Supervisor(s): Dr Kang Li

Bioinformatics has in recent years emerged as a new promising approach in biology to build better predictive models of diagnosis, prognosis, and therapy at the cellular level of the living creatures. In particular, the synergy of genomic and other molecular research technologies and information technologies allow the identification of genes and proteins, or a functionally related cluster of genes and proteins, that may play a major role related to a specific phenotype. These have great potentials on a wide spectrum of applications, e.g. drug development, molecular, personalized and preventive medicine, food safety, microbial genome applications, waste treatment, alternative energy sources, antibiotic resistance, forensic analysis of microbes, improve nutritional quality, etc, to just name a few.

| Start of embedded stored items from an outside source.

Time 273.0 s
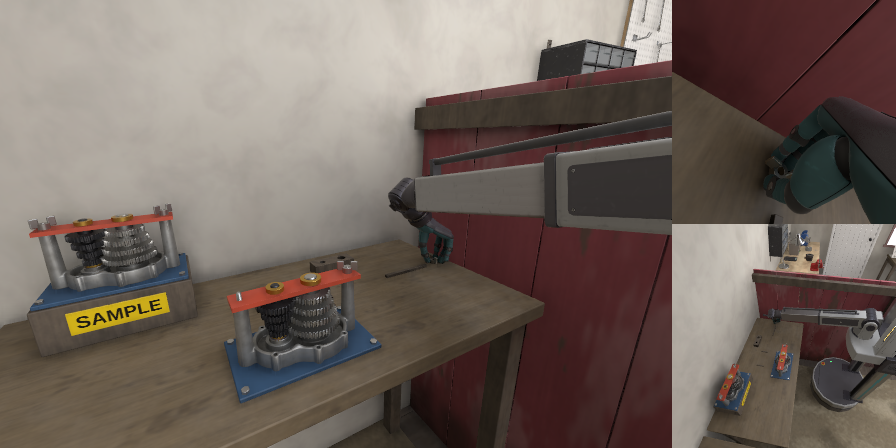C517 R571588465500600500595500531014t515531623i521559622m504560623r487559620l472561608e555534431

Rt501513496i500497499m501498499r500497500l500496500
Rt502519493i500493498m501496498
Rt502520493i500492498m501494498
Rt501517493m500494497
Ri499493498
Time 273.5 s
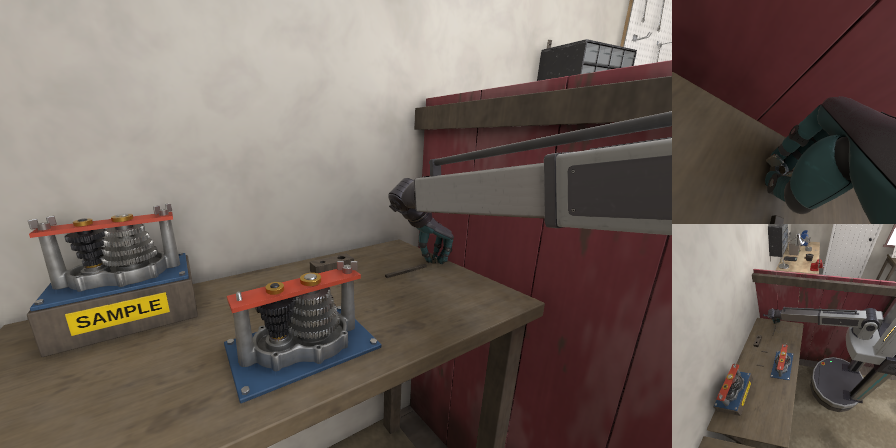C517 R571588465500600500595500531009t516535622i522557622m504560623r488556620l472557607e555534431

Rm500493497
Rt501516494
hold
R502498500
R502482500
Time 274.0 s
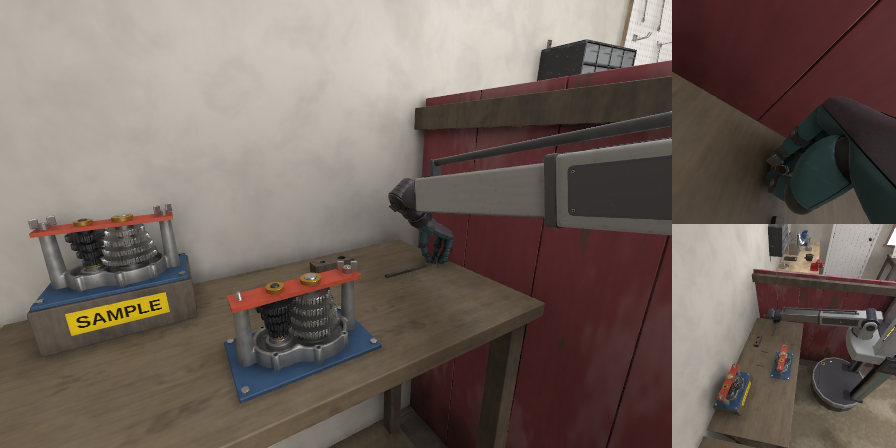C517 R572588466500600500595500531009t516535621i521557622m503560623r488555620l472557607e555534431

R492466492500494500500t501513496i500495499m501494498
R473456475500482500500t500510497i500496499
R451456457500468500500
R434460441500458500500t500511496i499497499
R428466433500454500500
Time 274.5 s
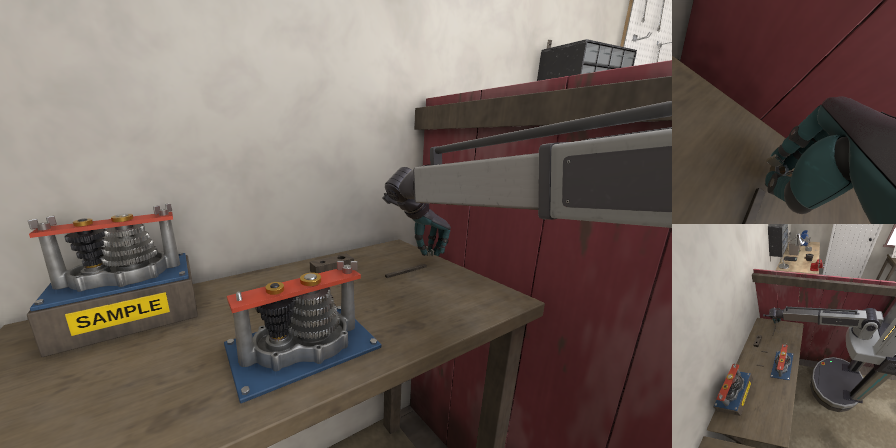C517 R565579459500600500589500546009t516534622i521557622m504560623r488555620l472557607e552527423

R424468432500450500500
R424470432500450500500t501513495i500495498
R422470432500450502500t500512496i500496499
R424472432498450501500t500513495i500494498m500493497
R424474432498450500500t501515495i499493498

However, in data analysis and mining of bio-data, investigators are confronted with a few bottlenecks, one of which is the high dimensionality problem. That is each data sample could be defined by hundreds or thousands of measurements that might be concurrently obtained. For example, it is typically estimated that the human genome consists of up to 25,000 genes. Attempting to extract meaningful expression patterns, or to infer related genes and pathways, from small sets of data in such high dimensional space is incredibly difficult. On the other hand, high-throughput genomic microarray and proteomic technology have produced enormous data, which can be computationally too intensive to carry on data mining and predictive modeling.

This project will investigate advanced learning algorithms for bio-data, aiming to develop a set of efficient, explicit and automatic statistical techniques for the interpretation, classification and understanding of biological data and processes.